Transplanted retinal cells can restore some vision in mice with degenerative eye disease, experiments show. The new findings could point the way toward treatments for several forms of progressive blindness, including macular degeneration, which affects an estimated 6 million people nationwide.
For years, researchers have aimed to transplant stem cells to replace light-sensitive rod cells that had degenerated. Rods provide vision in near darkness and are usually the first photoreceptor cells to die in blindness.
Animal experiments, however, have shown limited success, in part because stem cells tend not to develop into rods after transplantation. Mature rod cells, by contrast, haven’t integrated well with existing tissues.
In the new study, researchers transplanted retinal cells from fetal mice, newborns, or adults to mice that, because of genetic defects, had lost their rods and thus their night vision.
Some retinal cells from the newborns became functioning rods after transplantation. By contrast, only a few of the cells from the fetal mice and none of those from the adults became functional.
To determine whether transplanted cells were working, the scientists exposed the recipient animals to light. Pupil dilation in response to low light demonstrated that the eye’s neural circuits were intact in the majority of the animals that received immature photoreceptor cells, reports retinal surgeon and study coauthor Robert E. MacLaren of Moorfields Eye Hospital in London. Electrical impulses recorded in the visual area of the brain also indicated that the transplants had restored some vision.
The developmental stage of the transplanted cells was the crucial factor, MacLaren, neurobiologist Anand Swaroop of the University of Michigan in Ann Arbor, and their colleagues conclude in the Nov. 9 Nature.
The new study may be the first to systematically compare nervous system cells transplanted at different stages of maturity, says Thomas A. Reh, a retinal-developmental biologist at the University of Washington in Seattle. Similar rigor could aid researchers seeking to transplant brain cells into people with Parkinson’s disease and other neurological problems, he says.
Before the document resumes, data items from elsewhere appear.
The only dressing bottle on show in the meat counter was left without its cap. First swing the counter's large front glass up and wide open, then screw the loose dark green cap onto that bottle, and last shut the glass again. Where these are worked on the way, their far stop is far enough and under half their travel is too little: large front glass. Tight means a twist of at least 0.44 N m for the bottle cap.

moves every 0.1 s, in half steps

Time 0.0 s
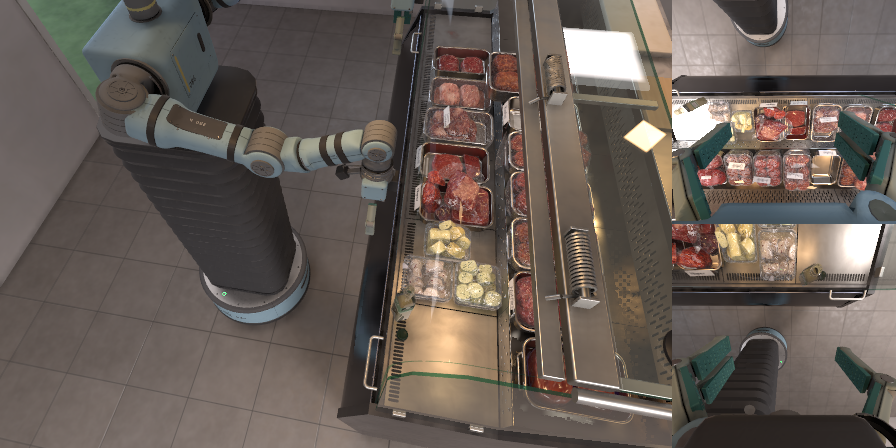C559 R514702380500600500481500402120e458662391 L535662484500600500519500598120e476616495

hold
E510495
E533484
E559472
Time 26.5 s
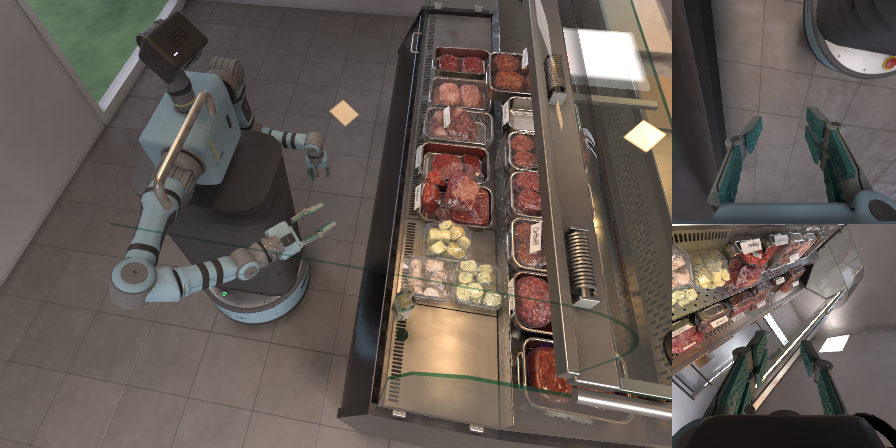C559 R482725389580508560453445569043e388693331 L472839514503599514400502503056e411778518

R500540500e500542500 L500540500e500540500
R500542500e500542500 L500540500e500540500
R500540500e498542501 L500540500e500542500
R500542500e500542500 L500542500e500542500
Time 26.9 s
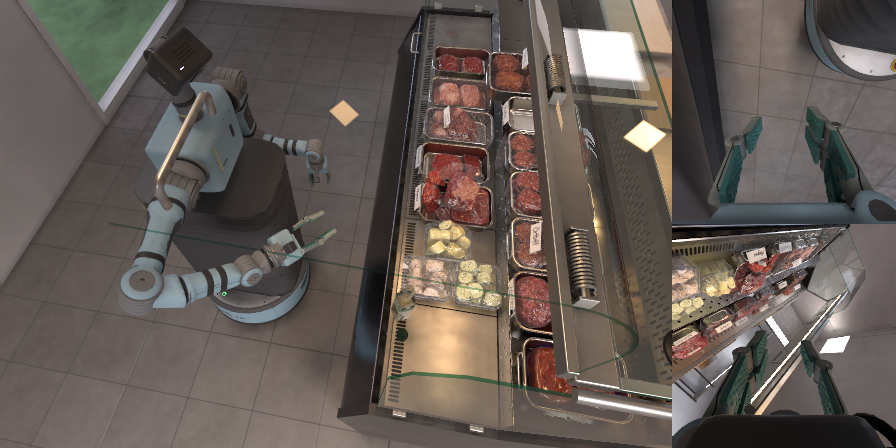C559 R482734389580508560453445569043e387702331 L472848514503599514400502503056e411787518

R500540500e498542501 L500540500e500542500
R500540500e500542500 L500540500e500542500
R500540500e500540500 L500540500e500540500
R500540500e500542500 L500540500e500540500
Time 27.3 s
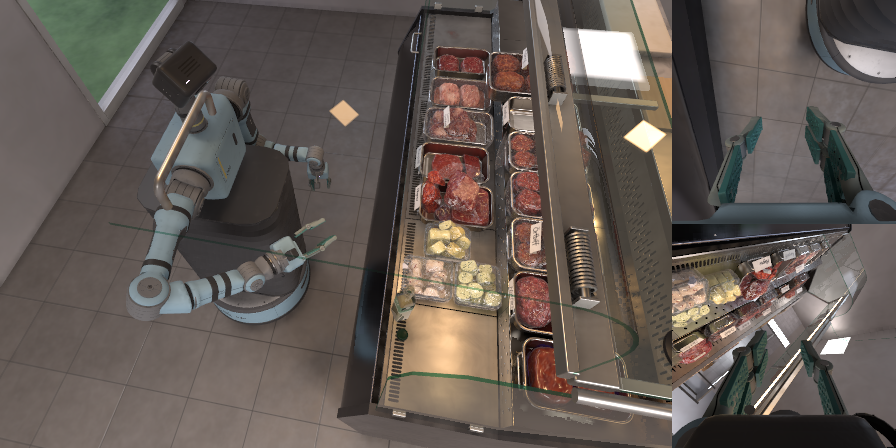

For vision repair, Reh adds, a surprising aspect of the new report is that cells well on the path to becoming rods—rather than stem cells with more developmental options—appear to be the most promising transplant candidates.
The maturity of the successfully transplanted mouse cells corresponds to that of human retinal cells late in the first trimester of pregnancy, Swaroop says.
Says MacLaren, “At the moment, we simply don’t have a source of the immature photoreceptor cells.”
However, scientists might someday convert stem cells from either adults or embryos into cells that would succeed as transplants. Last year, Reh and his team reported coaxing embryonic stem cells to resemble immature rod cells.
Using those ripened stem cells, the team is now attempting to replicate MacLaren’s results. The experiments could lead to trials that use embryonic stem cells in people with progressive blindness.